Confucius’s laughter deepened. “Often an absence in a parliament.”

For the first time, the profound sage let out a hearty, unrestrained laugh, a sound that seemed to chase away the last vestiges of the mist. The hills, bathed now in the growing sunlight, seemed to smile with him.

Bleddyn, caught in the infectious joy, felt a shift within him, a loosening of preconceived notions. “Then perhaps,” he said, his voice filled with a newfound understanding, “zero is not the symbol of nothing.”

Confucius’s laughter subsided, his gaze expectant. “Go on.”

“Perhaps it is the symbol of possibility,” Bleddyn declared, the words flowing from him with a certainty that was not born of unthinking conviction, but of deep contemplation. “The empty cup can be filled. The empty page can be written upon. The empty road can be travelled. The empty mind can learn.”

Confucius nodded, his expression one of gentle affirmation. “And the empty heart?”

Bleddyn fell silent. The question hung in the cool, bright morning air, a delicate challenge, a profound inquiry into the very core of being. The sunlight warmed his face, but the question resonated deeper, touching a place that words could not easily reach.

Finally, after a long moment, he answered, his voice soft but clear. “The empty heart can love.”

Confucius’s smile returned, serene and full of a deep, quiet joy. The sun, now fully triumphant, broke through the last of the lingering mist, illuminating the path ahead, making it clear and inviting.

“Then you understand,” Confucius said, his voice gentle.

Bleddyn looked at him, a sense of peace settling over him. “Understand what?”

Confucius’s gaze held a timeless wisdom. “Nothing.”

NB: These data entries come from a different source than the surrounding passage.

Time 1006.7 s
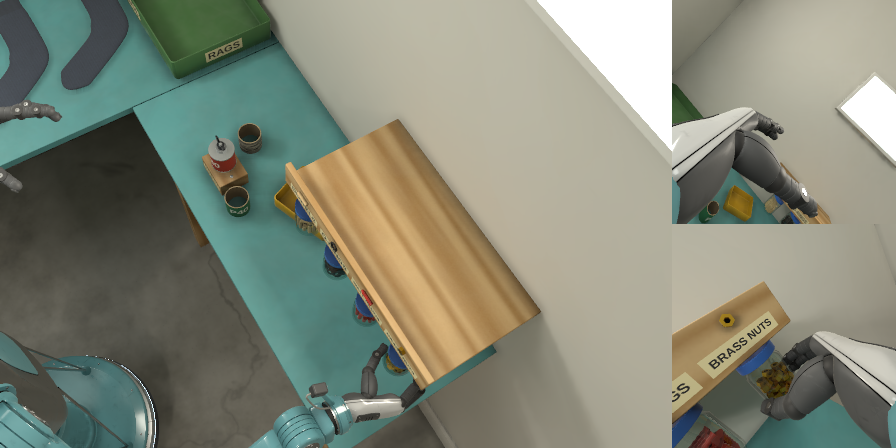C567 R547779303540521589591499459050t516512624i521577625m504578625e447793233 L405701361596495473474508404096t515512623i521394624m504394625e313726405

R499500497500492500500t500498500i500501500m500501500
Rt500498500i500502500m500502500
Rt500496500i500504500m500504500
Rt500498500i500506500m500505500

With a final, knowing nod, the old sage continued his journey along the newly visible path, his simple robes a beacon in the brightening light. Bleddyn watched him go, a figure of serene wisdom disappearing into the luminous haze.

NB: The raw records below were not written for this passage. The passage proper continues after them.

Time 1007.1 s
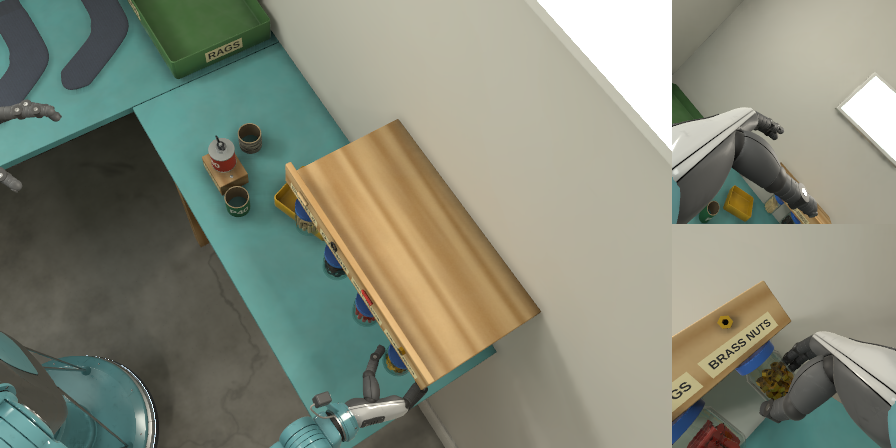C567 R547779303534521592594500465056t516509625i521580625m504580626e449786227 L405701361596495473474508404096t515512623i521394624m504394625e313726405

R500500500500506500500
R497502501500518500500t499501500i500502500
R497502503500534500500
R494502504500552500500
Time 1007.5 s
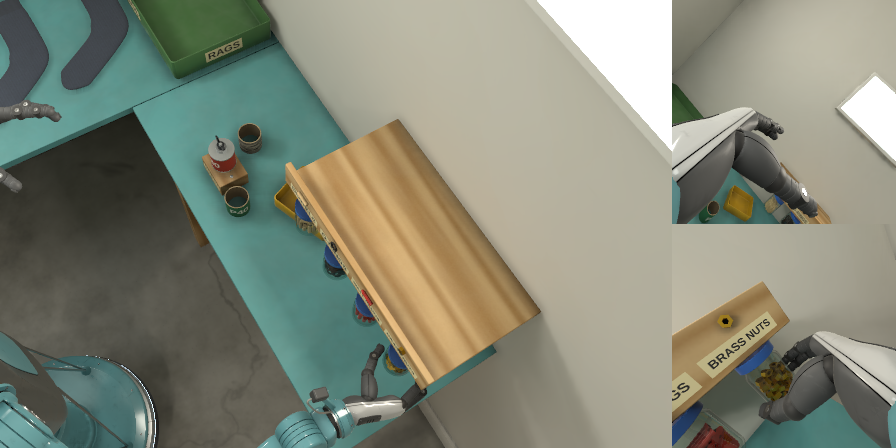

After a while, a soft chuckle escaped Bleddyn’s lips, a sound of contentment and acceptance. He looked down at his own staff, then at the path stretching out before him. He understood now. The fear had receded, replaced by a quiet anticipation. For there was still a long road ahead, and at the centre of every journey, as at the centre of every wheel, waited a small and useful emptiness, a space not of lack, but of infinite potential. And with a renewed sense of purpose, Bleddyn ap Pwyll followed.